Concerning the use of EU banks of services provided by non-EU operators, 20% of EU banks’ total fees and commissions expenses were credited to operators residing outside of the EU. Payment services, clearing and settlement and custody services are among the most common types of activities that EU banks source from non-EU operators.

The Report also investigates the dependency of EU banks on foreign currency funding. As of June 2021, 19% of EU banks’ total funding was denominated in significant foreign currencies. When looking at the key liquidity metrics, EU banks reported strong overall liquidity coverage ratio (LCR) and net stable funding ratio (NSFR) positions. However, for many banks these metrics drop in individual foreign currencies below the 100% threshold. Low levels of LCR or NSFR in several significant currencies may cause problems during stress periods when liquidity may be scarce and the FX swaps markets may become difficult to access.

Notes to the editors

  • The identification of non-EU entities and operators was made based on the main assumption of control, which is the holding, either directly or indirectly, of more than 50% of the shares of the entity that operates in the EU.
  • The term operator refers to both, financial institutions and non-financial corporations that may provide services to EU banks.
  • The different analyses included in the Report rely on different data sources.
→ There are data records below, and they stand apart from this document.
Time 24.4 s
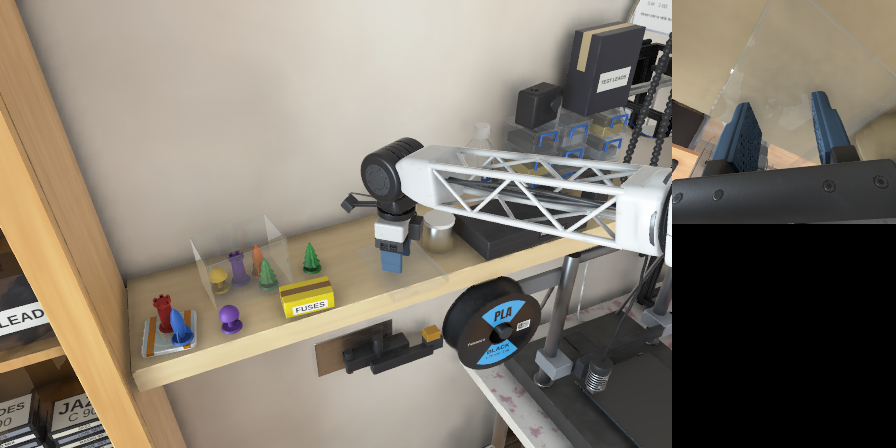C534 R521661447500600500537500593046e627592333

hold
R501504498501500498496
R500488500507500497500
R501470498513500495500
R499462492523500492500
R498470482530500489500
The analysis on the role of non-EU entities in the EU banking sector is based on a dedicated data collection for non-EU branches and subsidiaries. The analysis on the dependency of EU banks on the provision of services by non-EU operators is based on an ad-hoc qualitative survey. The samples used for the different analyses are explained in the different sections of the Report and may vary from each other.
  • Market share figures may represent a slight underestimation, as not all non-EU entities are subject to the same reporting requirements across the EU, and the market share is calculated only for those entities that submitted data. Moreover, the Report does not provide the full picture of the activity of third country entities in the EU because the direct provision of banking services by non-EU entities to EU customers is not captured.
  • The analysis on dependency of EU banks on foreign funding shows results based on individual reporting and include data from EU based standalone banks and from EU-registered entities of EU banking groups. The results consider as foreign currency funding all funding denominated in currencies different to the domestic currency of each EU individual bank. For example, when looking at foreign currency funding from a cross-border banking group, no data at consolidated level is considered and each individual entity (parent and subsidiaries) is analysed separately. As a result, domestic currency funding of EU subsidiaries of EU cross-border banking groups is always considered as domestic. It should be noted that due to data limitations non-EU subsidiaries are not included in this analysis.